Math is a powerful tool. But applying that tool to the universe we live in seems to be a real stumbling block for those given the chore to use it.
 

Khaos

where the wild things are
Messages
1,101
Looks like Titor was right about intense civil unrest happening; and looks like everyone else was right about his stuff coming true 10 years later.

What's going on in Ferguson, Missouri


Some people are even shooting back at police; and no one is safe not even TV news crews.

Think this unrest can spread to other US Cities?

What's going on down there? According to a black friend of mine who used to live here in Michigan and was at one time a room-mate since we shared a 2 bedroom apartment together, not a whole lot. Media isn't telling the other side of the story. I've known this guy for 12 years, went to school with him and he's never lied to me, if anyone out of this incident is being oppressive and racist, its the police. He said that the police came in even before the riots started, and started harassing and provoking residents near the area the teen got shot. All a big fucking setup as he told me.

Another thing is, its not the entire city that is up in flames, its not like a thousand people causing riots and looting, its actually rather isolated. There's a lot more peaceful demonstrations going on than there are violent, and the media fails to recognize that.

I asked him what he thinks, was the kid shot because he's black, he really couldn't give me answer for that. He's like me, doesn't jump to conclusions. He did say that the cop who shot the teen had been harassing black males earlier on that day. So take that for what its worth.
 

PaulaJedi

Survivor
Zenith
Messages
8,922
You once said that black holes were only a mathematical concept and therefore fiction.

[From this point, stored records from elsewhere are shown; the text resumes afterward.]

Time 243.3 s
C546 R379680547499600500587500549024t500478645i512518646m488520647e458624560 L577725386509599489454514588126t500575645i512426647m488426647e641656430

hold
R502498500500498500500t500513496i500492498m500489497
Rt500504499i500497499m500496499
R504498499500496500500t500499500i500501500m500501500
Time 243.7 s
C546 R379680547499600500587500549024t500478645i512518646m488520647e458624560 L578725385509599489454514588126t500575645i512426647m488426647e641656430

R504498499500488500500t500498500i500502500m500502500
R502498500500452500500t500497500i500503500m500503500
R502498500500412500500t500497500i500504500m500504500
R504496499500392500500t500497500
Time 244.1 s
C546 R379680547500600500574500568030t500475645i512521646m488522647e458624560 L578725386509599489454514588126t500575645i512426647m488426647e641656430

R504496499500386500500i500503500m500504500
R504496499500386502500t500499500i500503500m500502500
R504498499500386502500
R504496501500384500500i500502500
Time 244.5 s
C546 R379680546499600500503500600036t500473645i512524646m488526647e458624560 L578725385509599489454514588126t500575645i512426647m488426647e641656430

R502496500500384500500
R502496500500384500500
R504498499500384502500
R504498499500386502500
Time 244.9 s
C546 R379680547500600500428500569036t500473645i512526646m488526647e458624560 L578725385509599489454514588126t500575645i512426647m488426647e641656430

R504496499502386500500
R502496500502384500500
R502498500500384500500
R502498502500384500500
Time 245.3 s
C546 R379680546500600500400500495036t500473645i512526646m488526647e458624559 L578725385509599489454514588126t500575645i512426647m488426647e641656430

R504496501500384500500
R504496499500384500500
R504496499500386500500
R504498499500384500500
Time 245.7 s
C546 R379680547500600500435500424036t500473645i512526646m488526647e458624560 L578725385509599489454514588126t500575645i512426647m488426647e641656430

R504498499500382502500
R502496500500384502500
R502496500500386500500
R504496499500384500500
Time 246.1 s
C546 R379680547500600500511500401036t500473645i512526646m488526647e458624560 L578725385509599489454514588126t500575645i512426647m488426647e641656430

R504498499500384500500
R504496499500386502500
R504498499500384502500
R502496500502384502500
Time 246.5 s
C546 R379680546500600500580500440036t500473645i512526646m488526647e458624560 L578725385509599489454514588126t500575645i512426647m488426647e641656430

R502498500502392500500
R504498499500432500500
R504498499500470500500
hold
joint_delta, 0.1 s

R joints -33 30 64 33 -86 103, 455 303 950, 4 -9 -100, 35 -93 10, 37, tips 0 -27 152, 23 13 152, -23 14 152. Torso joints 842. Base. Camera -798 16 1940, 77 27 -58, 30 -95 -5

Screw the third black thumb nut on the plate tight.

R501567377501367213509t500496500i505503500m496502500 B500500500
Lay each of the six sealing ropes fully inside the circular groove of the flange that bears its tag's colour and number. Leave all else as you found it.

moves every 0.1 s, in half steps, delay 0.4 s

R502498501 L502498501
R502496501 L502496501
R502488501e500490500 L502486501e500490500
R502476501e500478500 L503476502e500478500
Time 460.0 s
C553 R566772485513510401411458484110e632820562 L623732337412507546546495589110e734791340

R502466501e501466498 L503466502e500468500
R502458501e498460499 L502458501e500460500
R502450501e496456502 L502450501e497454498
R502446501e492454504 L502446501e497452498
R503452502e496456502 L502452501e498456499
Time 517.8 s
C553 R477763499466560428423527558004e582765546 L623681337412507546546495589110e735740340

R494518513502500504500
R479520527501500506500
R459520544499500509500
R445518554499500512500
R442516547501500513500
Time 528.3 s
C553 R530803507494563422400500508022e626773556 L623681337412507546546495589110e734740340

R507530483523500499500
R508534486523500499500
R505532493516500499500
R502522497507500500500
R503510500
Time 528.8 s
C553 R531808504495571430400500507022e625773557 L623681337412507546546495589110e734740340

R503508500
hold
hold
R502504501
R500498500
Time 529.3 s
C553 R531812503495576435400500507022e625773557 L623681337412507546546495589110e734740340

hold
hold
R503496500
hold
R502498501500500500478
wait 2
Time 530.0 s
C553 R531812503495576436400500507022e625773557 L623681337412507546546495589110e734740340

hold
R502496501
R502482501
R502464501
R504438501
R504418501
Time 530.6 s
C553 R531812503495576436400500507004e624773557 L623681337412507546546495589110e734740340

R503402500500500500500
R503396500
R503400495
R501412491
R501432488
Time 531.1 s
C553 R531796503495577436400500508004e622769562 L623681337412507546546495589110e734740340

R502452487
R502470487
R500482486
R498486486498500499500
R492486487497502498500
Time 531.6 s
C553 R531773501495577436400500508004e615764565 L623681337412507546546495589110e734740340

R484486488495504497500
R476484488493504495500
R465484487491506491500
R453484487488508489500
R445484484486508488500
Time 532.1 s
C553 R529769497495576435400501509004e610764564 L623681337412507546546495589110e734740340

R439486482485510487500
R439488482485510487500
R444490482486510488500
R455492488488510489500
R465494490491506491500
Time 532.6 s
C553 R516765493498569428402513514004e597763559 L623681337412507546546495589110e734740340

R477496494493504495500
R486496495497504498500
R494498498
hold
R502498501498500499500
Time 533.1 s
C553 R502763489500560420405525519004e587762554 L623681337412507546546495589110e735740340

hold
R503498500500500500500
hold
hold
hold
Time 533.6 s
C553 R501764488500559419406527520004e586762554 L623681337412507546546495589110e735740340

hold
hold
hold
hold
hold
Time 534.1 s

Yes, and I still maintain that stance. The main reason is because our science does not have a cohesive model of how all the basic forces behave together under all conditions. So someone came along and completely disregarded the nuclear strong and weak force, and the charge force. As if they don't exist. And computed how a gravitational force would behave based purely on a belief. No facts exist to support that belief either. It's pure fiction.

Math is a powerful tool. But applying that tool to the universe we live in seems to be a real stumbling block for those given the chore to use it.

So, by your logic, you would think that the earth's roundness is fiction, too.
 

Einstein

Temporal Engineer
Messages
5,443
You once said that black holes were only a mathematical concept and therefore fiction.

Yes, and I still maintain that stance. The main reason is because our science does not have a cohesive model of how all the basic forces behave together under all conditions. So someone came along and completely disregarded the nuclear strong and weak force, and the charge force. As if they don't exist. And computed how a gravitational force would behave based purely on a belief. No facts exist to support that belief either. It's pure fiction.

Math is a powerful tool. But applying that tool to the universe we live in seems to be a real stumbling block for those given the chore to use it.

So, by your logic, you would think that the earth's roundness is fiction, too.

No, because the math was applied to something that actually exists. I'm deducing that you must be a religious person.